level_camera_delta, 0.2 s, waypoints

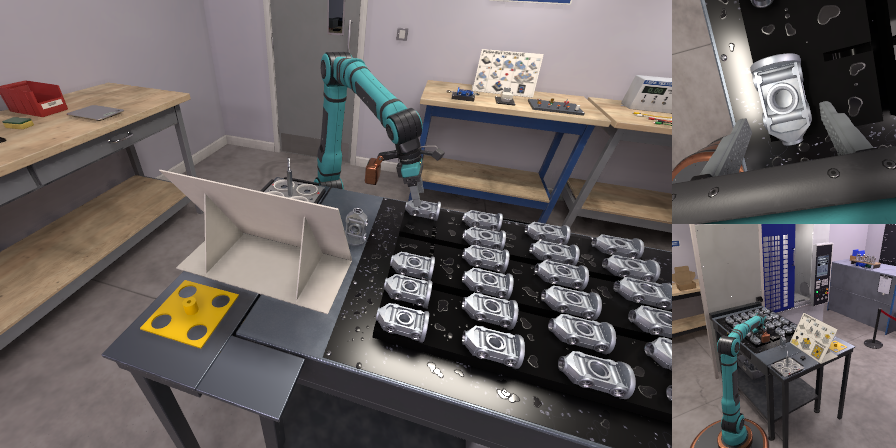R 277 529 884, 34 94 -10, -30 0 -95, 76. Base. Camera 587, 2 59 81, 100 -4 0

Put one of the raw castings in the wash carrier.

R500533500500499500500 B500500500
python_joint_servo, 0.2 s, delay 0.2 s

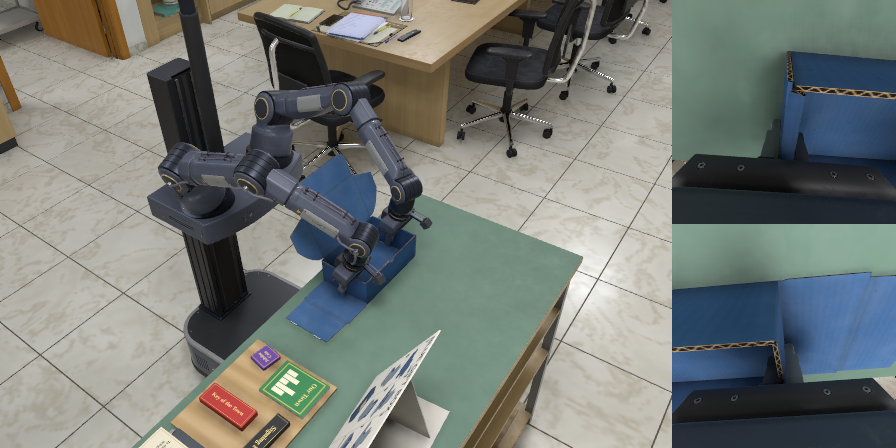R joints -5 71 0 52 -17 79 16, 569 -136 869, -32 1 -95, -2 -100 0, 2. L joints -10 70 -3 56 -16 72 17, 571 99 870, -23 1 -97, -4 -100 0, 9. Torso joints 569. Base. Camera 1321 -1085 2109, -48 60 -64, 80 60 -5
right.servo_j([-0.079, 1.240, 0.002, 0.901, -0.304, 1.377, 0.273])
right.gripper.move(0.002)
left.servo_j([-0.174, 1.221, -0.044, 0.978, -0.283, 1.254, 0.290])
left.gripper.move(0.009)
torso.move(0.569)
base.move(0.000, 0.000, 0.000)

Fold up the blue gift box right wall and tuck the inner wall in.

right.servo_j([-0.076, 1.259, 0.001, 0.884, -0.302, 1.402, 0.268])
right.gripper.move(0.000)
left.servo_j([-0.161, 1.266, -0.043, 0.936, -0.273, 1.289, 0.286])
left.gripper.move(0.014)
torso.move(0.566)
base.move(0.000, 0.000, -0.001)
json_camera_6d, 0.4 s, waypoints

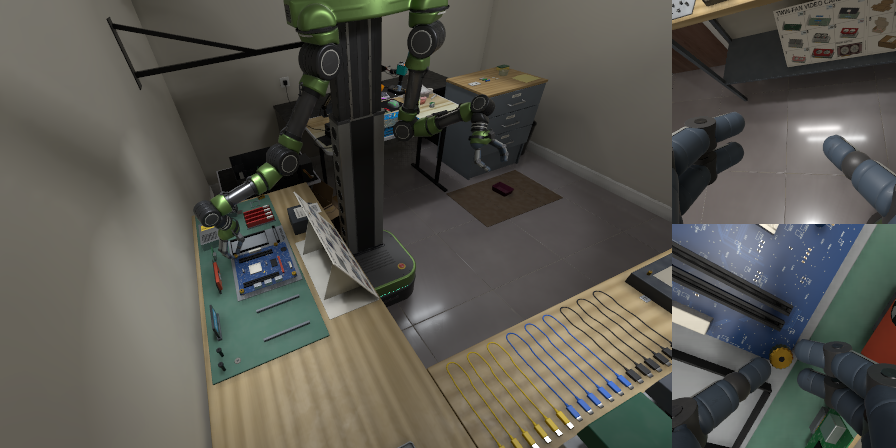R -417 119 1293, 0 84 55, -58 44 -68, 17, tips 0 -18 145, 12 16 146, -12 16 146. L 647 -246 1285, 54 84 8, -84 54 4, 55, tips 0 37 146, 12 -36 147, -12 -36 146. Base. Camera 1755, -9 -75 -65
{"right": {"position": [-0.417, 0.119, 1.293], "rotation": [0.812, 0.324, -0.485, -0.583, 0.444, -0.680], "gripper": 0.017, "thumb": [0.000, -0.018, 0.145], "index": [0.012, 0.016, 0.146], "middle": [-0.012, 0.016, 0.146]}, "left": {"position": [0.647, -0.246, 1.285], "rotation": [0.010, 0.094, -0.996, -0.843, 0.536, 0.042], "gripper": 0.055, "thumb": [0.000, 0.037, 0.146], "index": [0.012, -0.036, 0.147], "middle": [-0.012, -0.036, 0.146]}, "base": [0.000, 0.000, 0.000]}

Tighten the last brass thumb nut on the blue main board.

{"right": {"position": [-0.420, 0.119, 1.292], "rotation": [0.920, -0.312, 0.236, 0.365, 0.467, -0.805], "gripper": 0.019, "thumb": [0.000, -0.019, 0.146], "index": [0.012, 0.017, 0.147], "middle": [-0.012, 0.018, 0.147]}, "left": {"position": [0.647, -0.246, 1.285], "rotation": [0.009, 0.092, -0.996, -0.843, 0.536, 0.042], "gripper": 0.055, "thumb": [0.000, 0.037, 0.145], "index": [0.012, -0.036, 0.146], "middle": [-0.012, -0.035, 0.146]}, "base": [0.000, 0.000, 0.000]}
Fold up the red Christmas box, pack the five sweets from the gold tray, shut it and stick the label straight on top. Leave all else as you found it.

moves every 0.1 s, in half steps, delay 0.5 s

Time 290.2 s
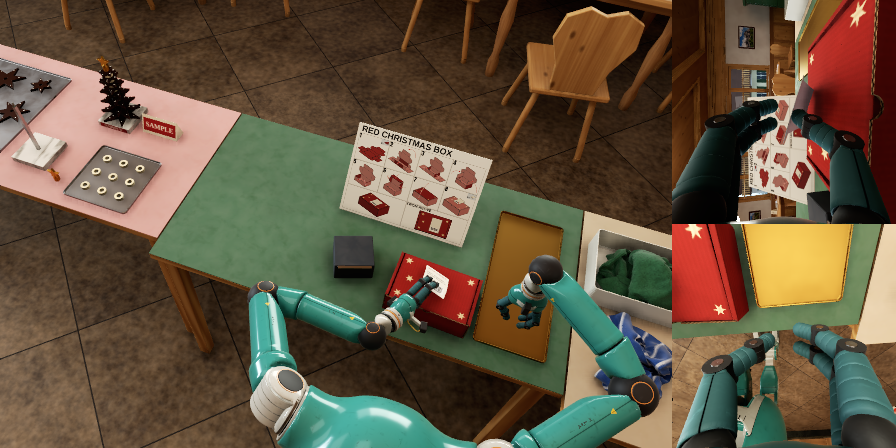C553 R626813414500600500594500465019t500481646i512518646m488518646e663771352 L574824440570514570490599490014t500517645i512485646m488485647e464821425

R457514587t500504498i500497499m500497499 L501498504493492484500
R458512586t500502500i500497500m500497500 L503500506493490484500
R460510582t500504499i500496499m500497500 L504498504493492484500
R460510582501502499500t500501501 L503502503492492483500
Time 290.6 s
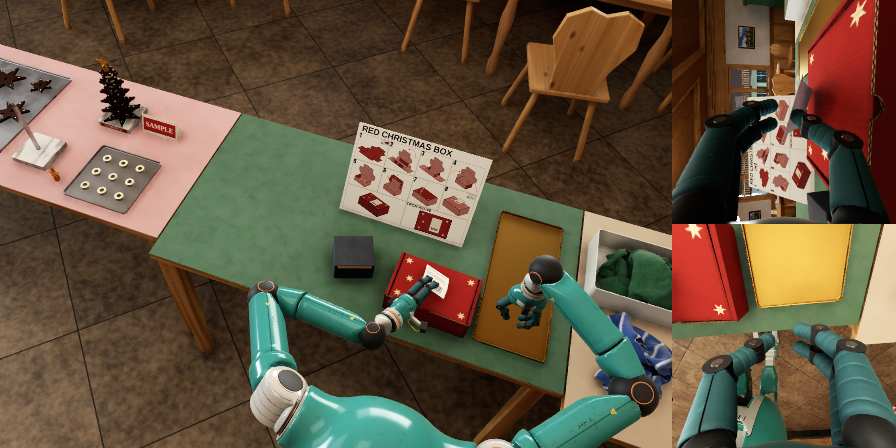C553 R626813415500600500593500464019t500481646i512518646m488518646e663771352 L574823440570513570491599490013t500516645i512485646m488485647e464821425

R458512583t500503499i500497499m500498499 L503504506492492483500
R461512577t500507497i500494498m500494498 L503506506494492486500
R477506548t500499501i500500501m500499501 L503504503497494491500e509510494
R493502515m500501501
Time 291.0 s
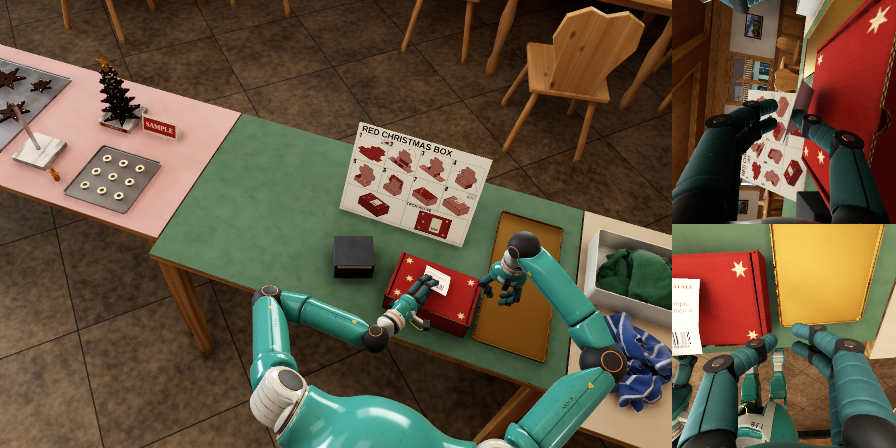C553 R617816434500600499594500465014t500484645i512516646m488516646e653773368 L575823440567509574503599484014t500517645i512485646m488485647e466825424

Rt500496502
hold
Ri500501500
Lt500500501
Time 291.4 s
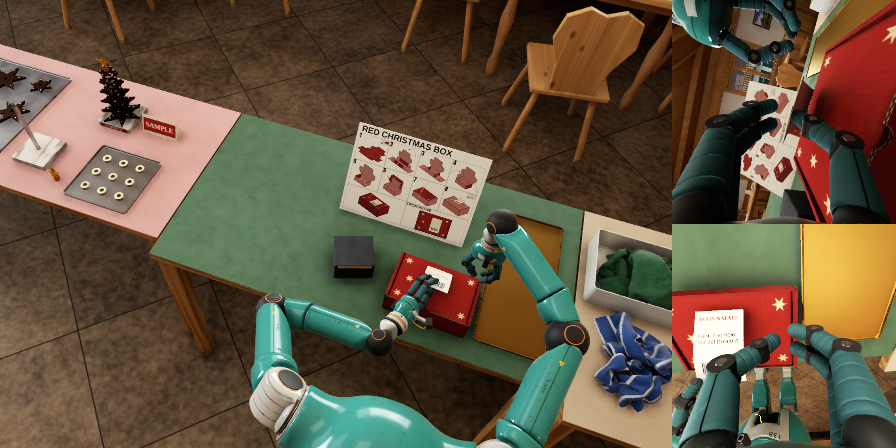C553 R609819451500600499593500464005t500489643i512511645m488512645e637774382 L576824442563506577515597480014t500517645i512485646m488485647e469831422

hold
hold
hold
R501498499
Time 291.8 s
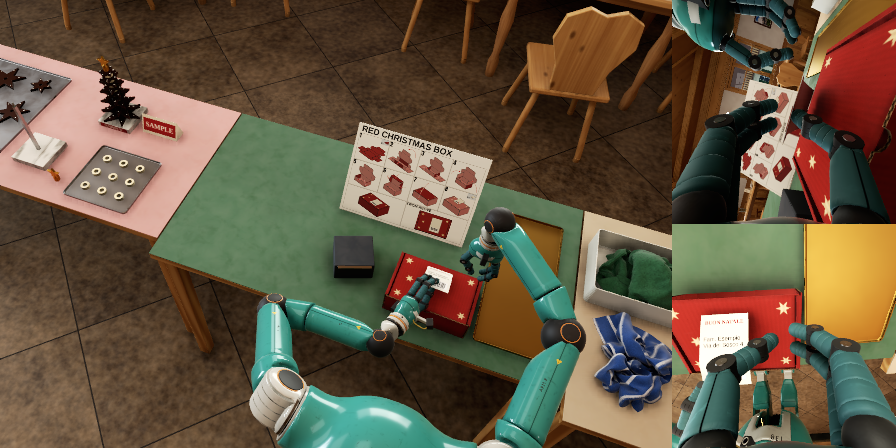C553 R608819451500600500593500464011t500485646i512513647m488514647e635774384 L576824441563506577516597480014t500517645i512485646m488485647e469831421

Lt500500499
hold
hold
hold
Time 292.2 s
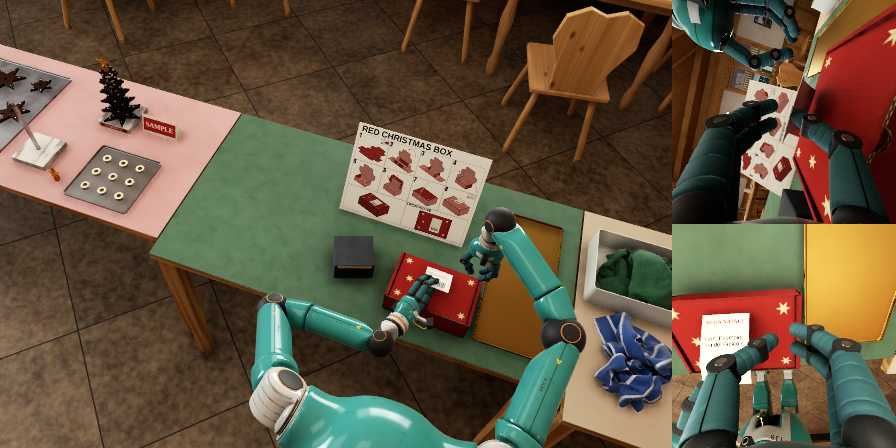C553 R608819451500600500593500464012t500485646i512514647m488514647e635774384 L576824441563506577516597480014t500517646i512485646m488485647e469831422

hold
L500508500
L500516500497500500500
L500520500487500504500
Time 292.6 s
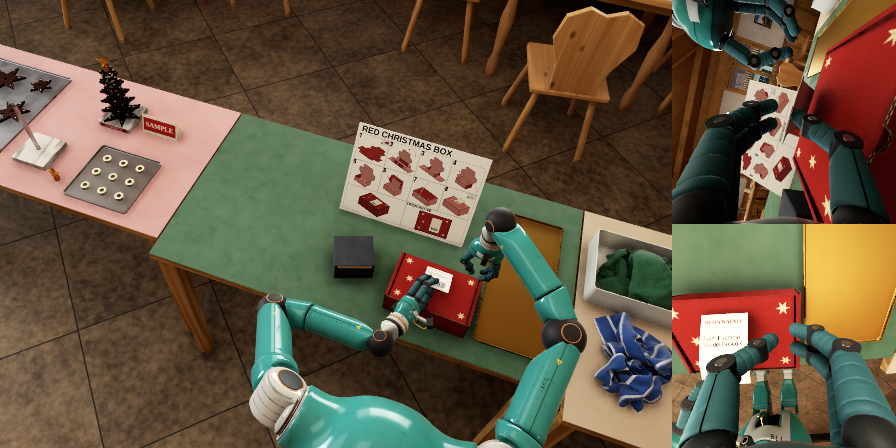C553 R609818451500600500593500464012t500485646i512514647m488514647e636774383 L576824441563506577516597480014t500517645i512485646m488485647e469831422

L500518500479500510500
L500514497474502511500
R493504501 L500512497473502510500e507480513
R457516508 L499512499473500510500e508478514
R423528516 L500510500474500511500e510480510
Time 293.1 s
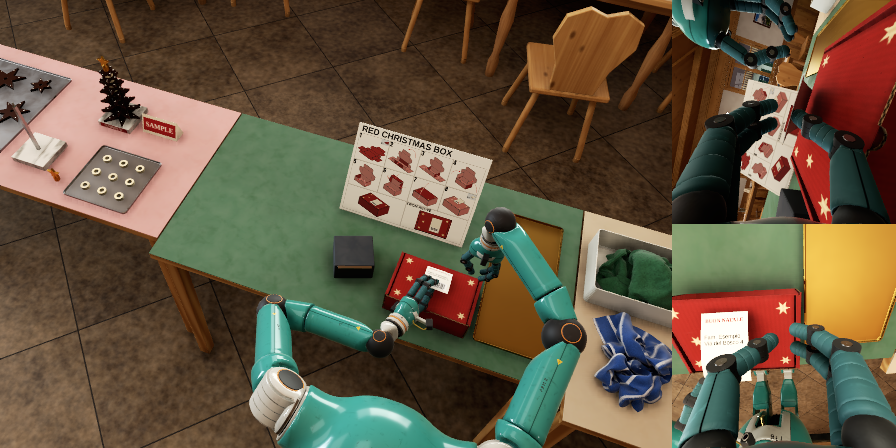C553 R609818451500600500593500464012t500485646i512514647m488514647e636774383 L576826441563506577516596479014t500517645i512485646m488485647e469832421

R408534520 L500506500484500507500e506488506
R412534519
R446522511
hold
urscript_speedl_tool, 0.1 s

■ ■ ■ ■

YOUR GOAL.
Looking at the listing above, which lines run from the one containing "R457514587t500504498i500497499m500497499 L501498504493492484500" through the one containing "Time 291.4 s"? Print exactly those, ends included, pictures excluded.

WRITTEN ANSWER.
R457514587t500504498i500497499m500497499 L501498504493492484500
R458512586t500502500i500497500m500497500 L503500506493490484500
R460510582t500504499i500496499m500497500 L504498504493492484500
R460510582501502499500t500501501 L503502503492492483500
Time 290.6 s
C553 R626813415500600500593500464019t500481646i512518646m488518646e663771352 L574823440570513570491599490013t500516645i512485646m488485647e464821425

R458512583t500503499i500497499m500498499 L503504506492492483500
R461512577t500507497i500494498m500494498 L503506506494492486500
R477506548t500499501i500500501m500499501 L503504503497494491500e509510494
R493502515m500501501
Time 291.0 s
C553 R617816434500600499594500465014t500484645i512516646m488516646e653773368 L575823440567509574503599484014t500517645i512485646m488485647e466825424

Rt500496502
hold
Ri500501500
Lt500500501
Time 291.4 s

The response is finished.